Pour Susan Wojcicki, DG de YouTube, la directive européenne sur le droit d’auteur dans le marché unique numérique menace l’internet ouvert à tous

 
La directrice générale de YouTube, Susan Wojcicki, vient de publier un article et une vidéo où elle appelle les utilisateurs d’internet à s’insurger contre la directive de l’UE sur le droit d’auteur dans le marché unique numérique, telle qu’adoptée le 12 septembre dernier par le Parlement européen. Les critiques visant cette directive pointent l’article 11, qui crée un droit voisin des éditeurs de presse sur leurs publications numériques et l’article 13, qui oblige les plateformes de partage comme YouTube à bloquer en amont le partage de contenus susceptible de violer des droits d’auteur.
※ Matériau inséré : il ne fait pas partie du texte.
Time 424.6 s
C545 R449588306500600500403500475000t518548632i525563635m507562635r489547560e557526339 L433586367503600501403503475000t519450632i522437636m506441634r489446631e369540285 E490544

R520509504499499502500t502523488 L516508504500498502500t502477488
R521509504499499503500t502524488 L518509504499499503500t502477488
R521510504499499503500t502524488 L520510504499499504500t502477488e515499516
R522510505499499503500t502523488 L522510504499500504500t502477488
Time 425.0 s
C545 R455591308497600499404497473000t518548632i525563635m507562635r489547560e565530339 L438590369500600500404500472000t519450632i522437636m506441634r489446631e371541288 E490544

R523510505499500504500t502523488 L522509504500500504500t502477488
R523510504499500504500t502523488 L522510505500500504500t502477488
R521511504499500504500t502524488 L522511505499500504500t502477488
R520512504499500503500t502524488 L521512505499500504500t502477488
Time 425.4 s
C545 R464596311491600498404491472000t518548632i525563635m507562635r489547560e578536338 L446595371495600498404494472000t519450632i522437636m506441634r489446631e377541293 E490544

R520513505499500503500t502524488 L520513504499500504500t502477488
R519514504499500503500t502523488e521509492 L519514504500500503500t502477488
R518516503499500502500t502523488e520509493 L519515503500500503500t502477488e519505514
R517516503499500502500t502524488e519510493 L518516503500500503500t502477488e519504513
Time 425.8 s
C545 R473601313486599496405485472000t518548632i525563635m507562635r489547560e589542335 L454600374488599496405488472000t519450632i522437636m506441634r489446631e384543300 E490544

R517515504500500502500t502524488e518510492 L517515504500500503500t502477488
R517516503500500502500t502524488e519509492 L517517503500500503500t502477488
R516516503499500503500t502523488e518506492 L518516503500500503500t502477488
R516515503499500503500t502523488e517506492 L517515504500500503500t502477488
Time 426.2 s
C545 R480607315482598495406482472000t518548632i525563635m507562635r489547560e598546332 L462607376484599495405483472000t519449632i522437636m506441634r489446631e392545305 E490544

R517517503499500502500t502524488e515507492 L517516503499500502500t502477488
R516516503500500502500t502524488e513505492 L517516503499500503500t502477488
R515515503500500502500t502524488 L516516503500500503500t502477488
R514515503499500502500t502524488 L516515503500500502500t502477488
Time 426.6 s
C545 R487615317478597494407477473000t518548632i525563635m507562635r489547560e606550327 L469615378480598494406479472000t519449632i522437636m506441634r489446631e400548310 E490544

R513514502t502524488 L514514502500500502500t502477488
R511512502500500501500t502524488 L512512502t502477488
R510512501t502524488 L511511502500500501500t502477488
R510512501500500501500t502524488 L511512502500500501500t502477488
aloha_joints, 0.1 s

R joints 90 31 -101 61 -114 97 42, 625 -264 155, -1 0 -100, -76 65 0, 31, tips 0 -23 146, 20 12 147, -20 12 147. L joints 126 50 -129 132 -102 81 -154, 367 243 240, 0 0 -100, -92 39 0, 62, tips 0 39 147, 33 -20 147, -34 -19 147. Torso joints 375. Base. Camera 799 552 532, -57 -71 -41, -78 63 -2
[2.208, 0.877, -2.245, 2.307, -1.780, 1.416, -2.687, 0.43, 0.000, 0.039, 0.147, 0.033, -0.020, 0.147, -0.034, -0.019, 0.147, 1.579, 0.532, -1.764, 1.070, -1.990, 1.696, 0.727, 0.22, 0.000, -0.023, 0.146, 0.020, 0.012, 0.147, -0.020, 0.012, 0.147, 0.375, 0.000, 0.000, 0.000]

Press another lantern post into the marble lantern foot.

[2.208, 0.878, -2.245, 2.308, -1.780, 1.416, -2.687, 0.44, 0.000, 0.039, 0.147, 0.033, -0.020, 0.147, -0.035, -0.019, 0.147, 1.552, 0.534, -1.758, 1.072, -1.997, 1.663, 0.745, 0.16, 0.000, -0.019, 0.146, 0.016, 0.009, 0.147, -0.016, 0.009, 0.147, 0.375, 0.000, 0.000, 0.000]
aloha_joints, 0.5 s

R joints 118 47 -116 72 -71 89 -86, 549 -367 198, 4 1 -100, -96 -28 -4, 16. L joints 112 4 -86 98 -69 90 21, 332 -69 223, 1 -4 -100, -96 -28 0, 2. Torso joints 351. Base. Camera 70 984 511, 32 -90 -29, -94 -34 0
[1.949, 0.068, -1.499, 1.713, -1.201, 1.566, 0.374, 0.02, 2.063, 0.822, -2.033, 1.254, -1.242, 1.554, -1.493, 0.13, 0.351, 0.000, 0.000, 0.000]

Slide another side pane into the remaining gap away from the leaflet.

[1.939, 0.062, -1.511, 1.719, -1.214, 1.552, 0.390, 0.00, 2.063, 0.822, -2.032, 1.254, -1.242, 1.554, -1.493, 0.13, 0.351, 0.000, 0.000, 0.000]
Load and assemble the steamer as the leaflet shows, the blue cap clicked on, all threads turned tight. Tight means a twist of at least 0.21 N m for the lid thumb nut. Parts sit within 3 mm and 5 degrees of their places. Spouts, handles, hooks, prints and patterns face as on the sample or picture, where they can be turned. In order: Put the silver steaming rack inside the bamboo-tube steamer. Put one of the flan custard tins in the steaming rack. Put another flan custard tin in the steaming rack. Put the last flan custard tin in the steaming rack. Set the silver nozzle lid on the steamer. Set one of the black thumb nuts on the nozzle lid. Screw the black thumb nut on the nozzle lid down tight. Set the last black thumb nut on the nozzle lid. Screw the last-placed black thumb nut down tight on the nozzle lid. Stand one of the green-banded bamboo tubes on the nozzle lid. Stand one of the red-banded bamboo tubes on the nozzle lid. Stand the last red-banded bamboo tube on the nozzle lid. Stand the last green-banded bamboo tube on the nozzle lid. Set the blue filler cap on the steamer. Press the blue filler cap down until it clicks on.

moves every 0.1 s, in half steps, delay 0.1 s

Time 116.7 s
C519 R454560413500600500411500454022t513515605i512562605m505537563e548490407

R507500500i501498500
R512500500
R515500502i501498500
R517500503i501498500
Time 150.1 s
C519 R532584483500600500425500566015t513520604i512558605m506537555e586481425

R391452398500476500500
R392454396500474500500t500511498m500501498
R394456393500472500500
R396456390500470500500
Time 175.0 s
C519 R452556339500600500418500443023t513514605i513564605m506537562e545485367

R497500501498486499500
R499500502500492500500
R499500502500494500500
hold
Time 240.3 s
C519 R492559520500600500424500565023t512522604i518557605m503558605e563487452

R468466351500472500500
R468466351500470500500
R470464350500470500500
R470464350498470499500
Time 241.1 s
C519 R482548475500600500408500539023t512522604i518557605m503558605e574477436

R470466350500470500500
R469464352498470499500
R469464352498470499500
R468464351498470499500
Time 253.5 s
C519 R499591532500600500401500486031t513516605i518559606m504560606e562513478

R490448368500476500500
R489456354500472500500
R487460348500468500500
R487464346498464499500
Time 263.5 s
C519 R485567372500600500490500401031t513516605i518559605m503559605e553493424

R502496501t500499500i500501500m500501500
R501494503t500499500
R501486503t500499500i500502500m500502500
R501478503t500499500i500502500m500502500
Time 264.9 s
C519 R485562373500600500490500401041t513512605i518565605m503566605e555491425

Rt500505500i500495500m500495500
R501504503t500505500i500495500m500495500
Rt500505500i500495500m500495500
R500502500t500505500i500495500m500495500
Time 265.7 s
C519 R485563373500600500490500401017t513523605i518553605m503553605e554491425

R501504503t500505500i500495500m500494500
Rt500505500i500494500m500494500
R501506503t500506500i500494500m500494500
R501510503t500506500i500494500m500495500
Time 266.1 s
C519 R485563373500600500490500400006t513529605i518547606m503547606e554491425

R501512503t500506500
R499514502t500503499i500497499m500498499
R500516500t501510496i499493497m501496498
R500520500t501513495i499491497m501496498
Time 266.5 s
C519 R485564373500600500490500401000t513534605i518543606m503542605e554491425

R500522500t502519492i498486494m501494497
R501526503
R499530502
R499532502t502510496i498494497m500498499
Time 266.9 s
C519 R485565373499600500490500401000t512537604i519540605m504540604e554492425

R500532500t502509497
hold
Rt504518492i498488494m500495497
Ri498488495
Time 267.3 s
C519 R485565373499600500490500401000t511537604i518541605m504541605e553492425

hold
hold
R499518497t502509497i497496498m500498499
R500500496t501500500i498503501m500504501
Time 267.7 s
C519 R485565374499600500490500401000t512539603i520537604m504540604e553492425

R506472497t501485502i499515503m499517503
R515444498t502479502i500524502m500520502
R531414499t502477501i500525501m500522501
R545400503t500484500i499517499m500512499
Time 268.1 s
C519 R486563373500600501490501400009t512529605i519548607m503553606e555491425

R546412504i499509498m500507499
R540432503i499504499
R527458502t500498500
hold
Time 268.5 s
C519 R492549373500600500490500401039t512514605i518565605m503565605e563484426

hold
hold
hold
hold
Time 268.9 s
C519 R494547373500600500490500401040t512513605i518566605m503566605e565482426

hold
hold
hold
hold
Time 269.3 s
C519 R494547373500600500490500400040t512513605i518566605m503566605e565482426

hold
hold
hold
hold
Si l’article 11 est accusé d’instaurer une taxe sur les liens, l’article 13 est dénoncé pour sa mise en place d’une forme de censure – celle-ci pouvant aller jusqu’à interdire la création et le partage de « mèmes » internet.
 

L’article 13 de la directive européenne sur le droit d’auteur dans le Marché unique numérique dans le collimateur de Susan Wojcicki

 
C’est cet article 13 qui est justement perçu comme une menace particulièrement grave par la DG de YouTube. Susan Wojcicki considère en effet que, dans sa tournure actuelle, il empêchera des millions de personnes, créateurs ou internautes ordinaires, de charger du contenu sur des plateformes comme YouTube. Il menace aussi d’empêcher les utilisateurs de voir des contenus diffusés par des créateurs et utilisateurs ailleurs dans le monde. Ce n’est pas invraisemblable&nbsp ;: la récente directive sur le respect de la vie privée (RGPD), fait déjà que nous autres, Européens, n’avons plus accès à nombre de médias étrangers.
 

YouTube et consorts vont devoir développer des filtres encore plus stricts pour empêcher les violations au droit d’auteur en amont de toute plainte

 
En rendant les plateformes responsables du respect des droits d’auteur par leurs utilisateurs, la nouvelle directive, qui doit encore être adoptée à la majorité qualifiée par les gouvernements de l’UE réunis au sein du Conseil, obligera les plateformes de partage à filtrer de manière encore plus stricte les contenus mis en ligne, quitte à bloquer une proportion importante de contenus qui ne violent aucun droit d’auteur. Elle rendra aussi la vie très difficile pour les plateformes de moins grande taille qui n’auront pas toujours la capacité de développer des filtres de surveillance et de censure automatiques, tout en fournissant aux grandes plateformes un instrument puissant pour censurer encore davantage les contenus qui pourraient leur déplaire pour des raisons politiques ou idéologiques.
 

Alliance contre nature au Parlement européen pour restreindre la liberté d’expression sur internet

 
Malgré les dangers que pose cette directive pour un internet libre et ouvert, elle a été adoptée au Parlement européen par 344 voix contre 265, avec entre autres les voix du groupe Europe des Nations et des Libertés et notamment de tous les députés RN. Ceux-ci ont voté en faveur de la restriction de la liberté de diffuser du contenu et de s’exprimer sur internet avec les groupes PPE, S&D (socialistes) et ALDE (libéraux). À droite, seuls les groupes CRE (Conservateurs et Réformistes européens, avec notamment le PiS polonais et les Tories britanniques) et EFDD (le groupe de Nigel Farage) appelaient à voter contre cette directive liberticide.
Mais les députés RN au Parlement européen considèrent de leur côté que la nouvelle directive sur le droit d’auteur dans le marché unique numérique est une victoire « pour la préservation de la culture et des secteurs créatifs français et européens notamment face aux géants américains de l’internet » car ce « texte permettra une meilleure rémunération des artistes par YouTube et les autres plateformes en ligne qui exploitent leurs œuvres, protégeant ainsi la diversité culturelle de nos nations ».
 
Pourtant, les droits d’auteur étaient déjà protégés sur internet sans cette directive, et il était facile de se faire bloquer un compte YouTube pour des infractions supposées aux droits d’auteur, comme en a fait récemment l’expérience TV Libertés, ce contre quoi le RN et Marine Le Pen, ainsi que des personnalités de droite comme Thierry Mariani, Nicolas Dupont-Aignan et Jean-Frédéric Poisson avaient protesté au nom de la défense des libertés. Il est à craindre que, bientôt, ce sera encore pire.